Jules de Gaultier en plein jour & en clair‑obscur
Jules de Gaultier à part entière
1Jules de Gaultier, cet inconnu ? Bien que de nombreuses publications aient été récemment consacrées à l’œuvre de ce penseur, l’attention des critiques a été presque fatalement attirée par la notion capitale qu’il a définie le premier — le bovarysme — et par les racines littéraires de celle‑ci dans le roman de Flaubert. Or, Gaultier n’est pas seulement l’inventeur du bovarysme, de même qu’il n’est pas qu’un critique littéraire : c’est une figure aux multiples facettes, un véritable « philosophe », quoiqu’il n’appartienne pas au canon philosophique de son époque. De ce point de vue, l’étude d’Alice Gonzi a un double et indéniable mérite : Gaultier y est considéré moins comme un critique littéraire que comme un philosophe à part entière1 ; dès lors, la perspective de recherche est beaucoup plus ample que ne le serait celle d’une analyse du bovarysme et des alentours de ce concept. Le livre d’A. Gonzi est pour ainsi dire une enquête « totale », qui porte sur tout le corpus du penseur français ; le sous‑titre de l’ouvrage — la filosofia del bovarismo — aurait pu être, sans que cela cause préjudice à son exactitude, « le philosophe du bovarysme ».

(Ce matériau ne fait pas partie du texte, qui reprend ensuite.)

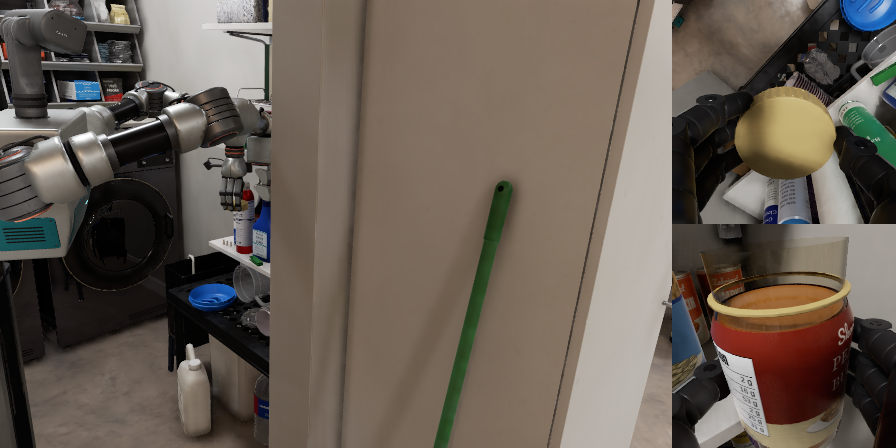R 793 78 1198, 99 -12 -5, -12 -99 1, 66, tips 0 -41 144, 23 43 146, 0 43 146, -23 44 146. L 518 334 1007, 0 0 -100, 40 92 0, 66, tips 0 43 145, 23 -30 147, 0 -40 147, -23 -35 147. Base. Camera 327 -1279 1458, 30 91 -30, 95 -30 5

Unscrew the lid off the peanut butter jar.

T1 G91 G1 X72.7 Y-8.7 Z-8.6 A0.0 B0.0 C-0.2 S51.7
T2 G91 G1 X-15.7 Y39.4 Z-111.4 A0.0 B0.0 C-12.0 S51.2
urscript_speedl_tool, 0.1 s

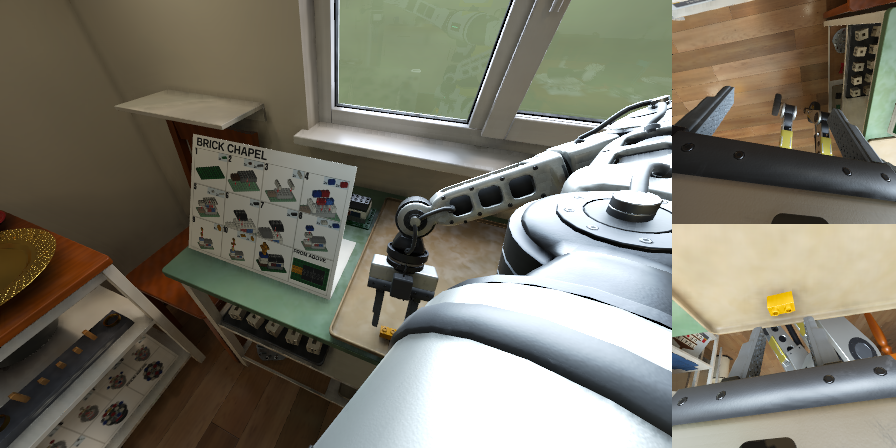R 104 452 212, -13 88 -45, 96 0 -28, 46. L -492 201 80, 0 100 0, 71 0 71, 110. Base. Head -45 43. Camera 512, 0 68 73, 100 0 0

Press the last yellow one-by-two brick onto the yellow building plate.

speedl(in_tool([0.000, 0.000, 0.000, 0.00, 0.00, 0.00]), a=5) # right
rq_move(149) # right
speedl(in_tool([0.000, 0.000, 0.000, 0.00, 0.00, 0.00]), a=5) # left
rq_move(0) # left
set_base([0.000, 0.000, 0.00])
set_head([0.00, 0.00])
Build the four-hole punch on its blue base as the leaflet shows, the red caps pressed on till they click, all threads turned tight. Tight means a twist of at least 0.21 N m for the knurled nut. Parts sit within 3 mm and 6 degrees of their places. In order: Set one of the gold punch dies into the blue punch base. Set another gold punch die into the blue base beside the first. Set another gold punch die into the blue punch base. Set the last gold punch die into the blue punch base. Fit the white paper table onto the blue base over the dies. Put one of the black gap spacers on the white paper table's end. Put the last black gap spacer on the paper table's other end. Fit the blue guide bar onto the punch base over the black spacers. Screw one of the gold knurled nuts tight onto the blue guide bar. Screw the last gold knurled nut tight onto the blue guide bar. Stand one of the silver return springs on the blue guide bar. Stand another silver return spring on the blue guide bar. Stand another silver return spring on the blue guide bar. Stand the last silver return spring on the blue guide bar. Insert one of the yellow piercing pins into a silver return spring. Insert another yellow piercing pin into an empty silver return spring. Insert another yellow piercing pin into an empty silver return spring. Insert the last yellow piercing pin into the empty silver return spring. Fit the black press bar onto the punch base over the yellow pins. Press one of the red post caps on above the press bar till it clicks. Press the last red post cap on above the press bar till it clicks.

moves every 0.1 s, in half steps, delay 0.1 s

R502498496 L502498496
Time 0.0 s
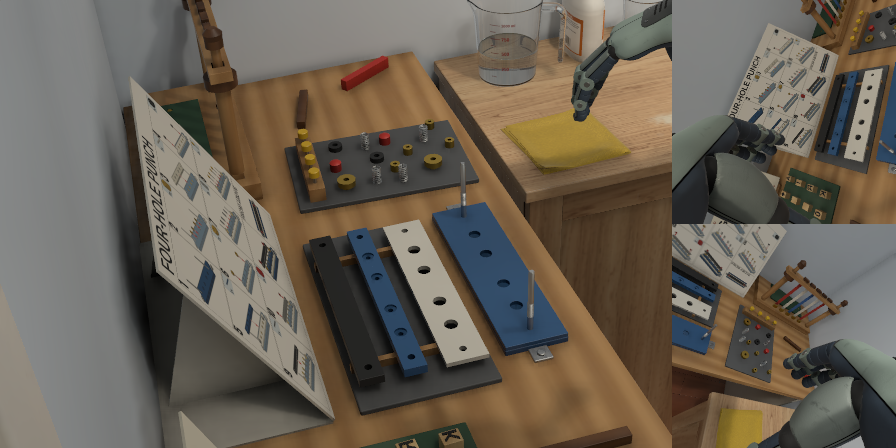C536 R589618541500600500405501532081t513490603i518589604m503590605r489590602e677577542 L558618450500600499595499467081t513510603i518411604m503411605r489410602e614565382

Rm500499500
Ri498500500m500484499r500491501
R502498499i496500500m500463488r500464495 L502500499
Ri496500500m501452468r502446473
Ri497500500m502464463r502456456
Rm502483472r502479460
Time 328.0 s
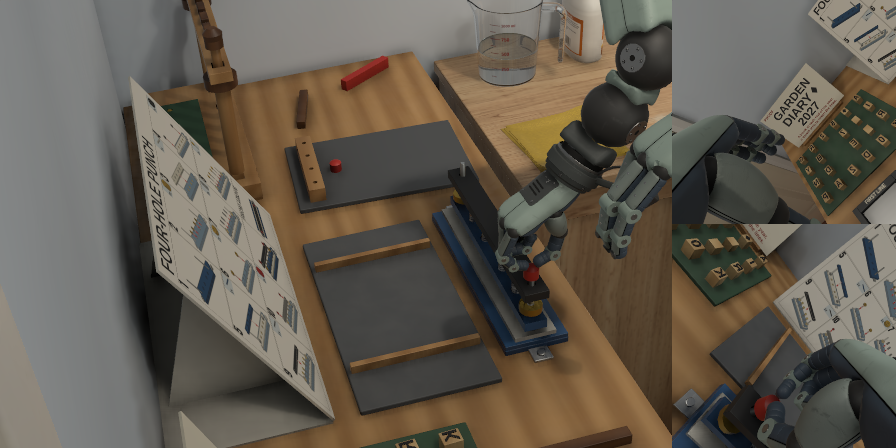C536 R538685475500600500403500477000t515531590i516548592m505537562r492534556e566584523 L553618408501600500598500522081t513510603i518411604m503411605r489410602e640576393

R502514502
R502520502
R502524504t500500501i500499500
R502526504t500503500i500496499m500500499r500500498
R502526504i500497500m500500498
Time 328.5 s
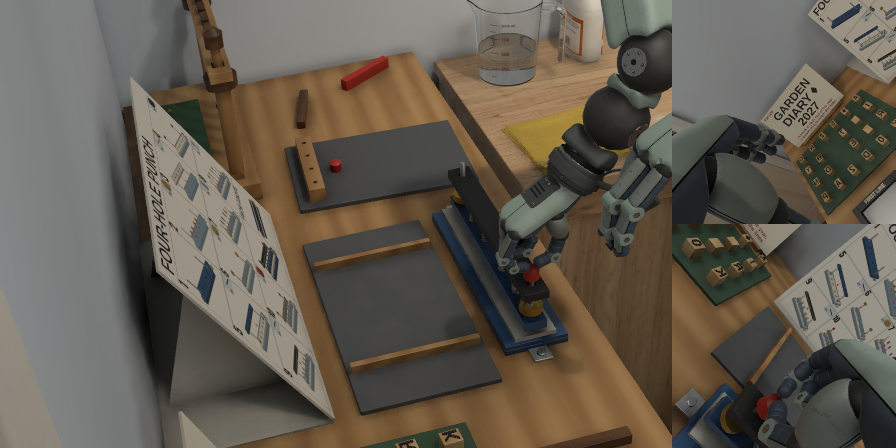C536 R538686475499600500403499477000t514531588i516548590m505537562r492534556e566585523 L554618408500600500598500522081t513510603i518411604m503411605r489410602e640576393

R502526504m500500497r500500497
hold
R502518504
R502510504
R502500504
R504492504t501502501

2Par ailleurs, A. Gonzi se pose vis‑à‑vis des différents ouvrages de Gaultier comme en face des parties d’un ensemble qui serait donné une fois pour toutes ; d’après l’auteure, en effet, il n’y aurait pas de véritable évolution de la pensée de Gaultier, plutôt un approfondissement et un élargissement de ses idées :
Gaultier [...] ne semble pas modifier d’une façon substantielle, au fil des années, sa vision philosophique. Celle-ci semblerait déjà entièrement présente dans ses premiers travaux ; de ce point de vue, chaque nouvel ouvrage constitue une reprise, une formulation plus précise, un exposé plus ample et détaillé de thèmes qui étaient précédemment minoritaires2.
3D’où le choix interprétatif d’A. Gonzi, dont l’étude présente un caractère non diachronique, mais synchronique.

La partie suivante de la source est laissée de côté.